There are several methods to classify data from a dataset. One notable method is to use decision trees which are recursively generated data structures based on the training data.

For this assignment, the task is to classify whether a given instance of a person's details can be used to deduce if they earn more or less than 50,000 USD per annum.

This project is a modern, C++11 implementation of a Decision Tree. For saving execution time, the rules deduced by the classifiers are stored in the rule_bases directory.

Installation

This project has dependencies on the SQLite3 library and SQLiteCpp for interfacing SQL with C++ code. The project has been built with CMake. The libraries can be downloaded with:

sudo apt install libsqlite3-dev libsqlite3-0
 cmake

The SQLiteCpp must be built from source. Instructions for doing so can be found here: https://github.com/SRombauts/SQLiteCpp/

Once the library has been installed, clone or unzip the files to your favourite folder and run:

mkdir build
cd build
cmake ..
make -j4

Executables can be found in build/. For testing your setup, run ./test_p which will calculate the score of the decision tree computed by a standard ID3 algorithm.

Code Base

The code depends on two main header files:

DataEngine.h

The ID3 algorithm requires several lookups to find data satisfying a certain attribute to classify it accurately. The DataEngine header file encapsulates all of the common lookups required in the ID3 algorithm, such as getting the count of an instance satisfying certain properties and the list of distinct attributes of the dataset among many others.

The DataEngine works by using an instance of an SQLite3 database loaded in RAM. As the given database is only 5MB, this can be done without having to worry about running out of memory.

DecisionTree.h

This header file contains the functions to generate a DecisionTree. The class encapsulates a structure called DecisionTreeNode which specifies the data contained in each node of the Decision Tree.

The struct definition of DecisionTreeNode is as follows:

enum NodeType {
    TerminalNode,
    AttributeNode,
    RootNode
};

struct DecisionTreeNode {
    std::vector<DecisionTreeNode*> children; // each node of the DecisionTreeNode has a vector of pointers to the next nodes in the tree
    NodeType type; // useful for letting us know whether we are at the "Top" (root) or "Bottom" (terminal) of the tree
    ItemPair attributePair; // attributes and values are stored as pairs, like <"outlook", "'sunny'">
};

Given a dataset, the DecisionTree first stores the data in its member DataEngine object. which in turns initialises the database in RAM. After this, the DecisionTree builds the tree starting from its member root node.

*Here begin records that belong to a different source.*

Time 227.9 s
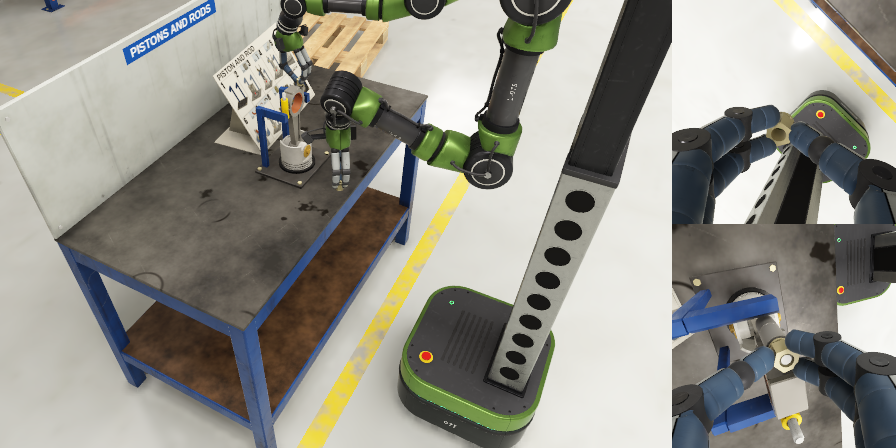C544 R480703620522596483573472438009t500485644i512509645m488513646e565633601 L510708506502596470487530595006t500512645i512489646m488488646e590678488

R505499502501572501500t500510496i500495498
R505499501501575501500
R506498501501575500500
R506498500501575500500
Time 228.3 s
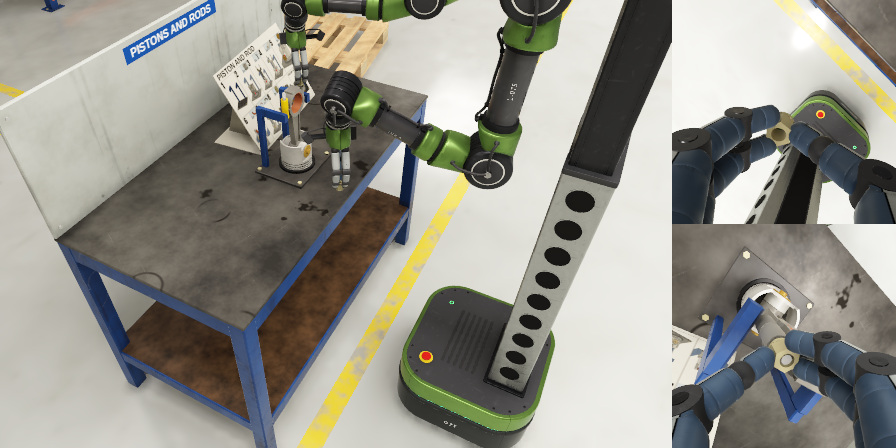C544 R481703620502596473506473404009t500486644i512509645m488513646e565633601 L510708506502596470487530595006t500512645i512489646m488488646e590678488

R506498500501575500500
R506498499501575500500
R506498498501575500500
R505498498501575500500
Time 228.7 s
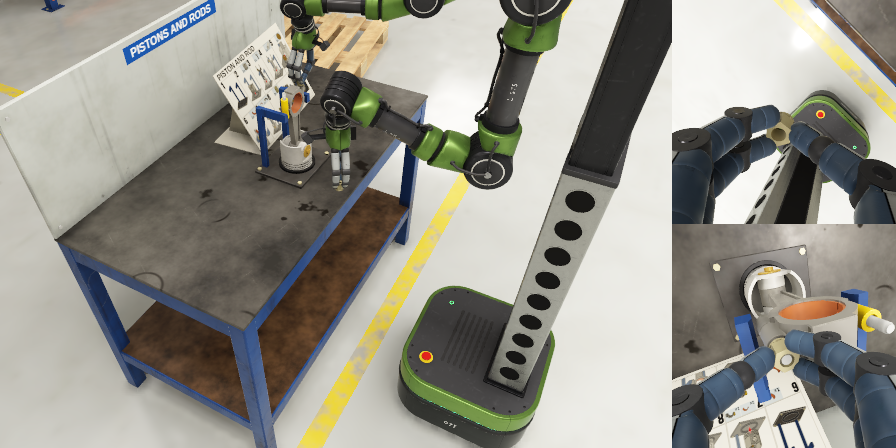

Using traverseTree(..), the list of the deduced rules is linearized and printed to standard output. This can be output redirected to a file.

Reading the deduced rules from a file greatly speeds up testing the DecisionTree as training the DecisionTree can take several hours depending on the computational power of the target computer. However, reading a list of rules from the file and computing the DecisionTree can be done in a matter of seconds on a reasonably fast computer.

The DecisionTree class has been completely created from scratch and can handle any generic dataset with any number of continuous and discrete values.

test.cpp

This file is used for testing the performance of a given DecisionTree based on its Accuracy, Precision, F-Value, and Recall.

This works by taking a rule base, that is the list of deduced rules from a file and building a DecisionTree from the deduced rules. The first argument passed to the program is used as the path to the file containing the list of rules.

If the last argument if the constructor of the DecisionTree is set to false, the tree is built from the rules defined in the rule base. If it is set to true, the tree is built by training it from the training instances. This can be upto 100 times slower than just building the tree from the file.

The properties of the DecisionTree, such as the schema of the SQL database, the list of discrete and continuous attributes, and the path of the training and test data is specified in this file.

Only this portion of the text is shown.